The world that we live in today has glorified multitasking, overachieving and being busy all the time. This has led to an increased level of constant competition literally everywhere – in schools, workplaces and even in our personal lives. Often, we find ourselves comparing all those parts of our lives to other people’s seemingly perfect ones. The result, we feel dissatisfied, angry and even guilty. If that sounds like something you’re going through read on to discover how you can stop competing and set yourself free – finally!

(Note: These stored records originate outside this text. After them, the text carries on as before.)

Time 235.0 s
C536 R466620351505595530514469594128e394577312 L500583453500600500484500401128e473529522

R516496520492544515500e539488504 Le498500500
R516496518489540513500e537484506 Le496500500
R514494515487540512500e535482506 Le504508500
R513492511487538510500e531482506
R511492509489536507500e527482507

How To Stop Competing And Set Yourself Free
Practising gratitude on a daily basis has many benefits, and best of all, it helps you focus more on what you have and appreciate it, rather than looking at what you don’t have. Commit yourself to being grateful for the little things in life everyday– once you start doing that, you’ll feel less susceptible to comparison, jealousy, envy and other such negative emotions that rob you of your joy.
Embrace your Uniqueness
Each one of us is blessed with a different set of strengths – we are all different, we behave differently, think differently and have our own unique strengths and talents. The next time you find yourself comparing your own body to someone else’s perfect figure, or your modest scores to someone’s straight A’s, step back and look at what you have – and what they don’t. Remind yourself that you too are special.
Celebrate your Wins
This one’s highly underrated. A lot of us tend to suffer from burnout and lack of motivation. We fall into the endless cycle of comparing our lives with those around us, and feeling crappy and horrible about our own lives. That’s simply because we don’t really appreciate and celebrate our own wins. Pat yourself on the back when you need to – sometimes you will be the only motivation you need, and that’s okay.
Compete with Yourself
A little healthy competition is usually okay – it helps drive you and push you towards putting in more effort and hard work, and making the best of what you have. But if you feel other people’s successes put you down and demotivate you, stop comparing yourself with them and competing with them. Instead, focus your attention inward and look for ways to compete with your own self and try to do your best at everything.
Stay Away From the Triggers
Probably one of the simplest ways to avoid falling into the trap of comparison is to notice situations and people that tend to trigger you and make you feel bad about yourself. Avoid such people as much as you can. If there’s a person who’s constantly bragging about their wins and making you feel bad about yourself, realize that spending time with this person is a waste of time, excuse yourself, and go away.